Further - how can I not believe in homeopathy? If you lived my story - how could you not? Because the studies disagree - well, I say screw the studies. I have my life back and it was the studies that had me sick from meds that did nothing. It was the studies that took the life of my first child. Yeah - screw the damn studies, to me they mean nothing. Defensive about homeopathy, wouldn't you be???
However, you might be wrong. Not knowing neither your disease nor the treatment you received, I cannot judge if your doctors made a mistake (and I'm not qualified to do that anyway), but studies cannot guarantee everything. In short, you cannot prove a negative; you can make studies that prove what a medicine DOES, but you cannot make studies that proves what it DOES NOT do.
So skeptic friends That is why I believe in homeopathy. Is my "cure" a coincidence???? I am willing to say it is possible though a pretty darn good one if it is. Have I seen a bunch of these coincidences?? Yes.
Phil/Barb, EVERY regimen can present stories of remarkable cures; "allopathy", aroma therapy, crystal therapy, primitive witch doctors, faith healing, prayer healing, holy places, etc. etc. I could line up thousands of such stories. They can't all be true.
Instead of focusing on studies that are difficult to do concerning homeopathic treatment due to the nature of homeopathy and that there are 3000 remedies and the right one must be chosen on an individual basis and this can take a long time depending ont he pratcitioner - I would find it interesting to examone the records of homeopaths who have "cured" incurable diseases and see if the cures can be verified by diagnostic tests and see if the homeopathic cures are greater than spontaneous cures for the same diseases.
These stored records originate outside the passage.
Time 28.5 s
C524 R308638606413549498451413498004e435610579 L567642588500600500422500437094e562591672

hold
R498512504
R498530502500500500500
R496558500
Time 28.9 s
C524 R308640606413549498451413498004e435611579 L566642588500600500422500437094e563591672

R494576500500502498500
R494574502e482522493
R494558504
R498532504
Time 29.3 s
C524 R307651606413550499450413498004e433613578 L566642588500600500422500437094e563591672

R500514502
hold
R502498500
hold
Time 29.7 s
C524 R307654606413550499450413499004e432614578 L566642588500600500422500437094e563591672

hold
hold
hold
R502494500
Youp, fine, but that is not enough. You need to look at ALL their cases, not just the ones that went right. For example, Samual Hahnemann practiced homeopathy for several decades, yet all we have from him is a dozen case stories. That is not much from a lifetime of practice. Who selected which ones to record? Are they representative?
And, of course, for the trial you propose, since homeopathy does not recognize diagnosing a disease by name, how could a comparison be made?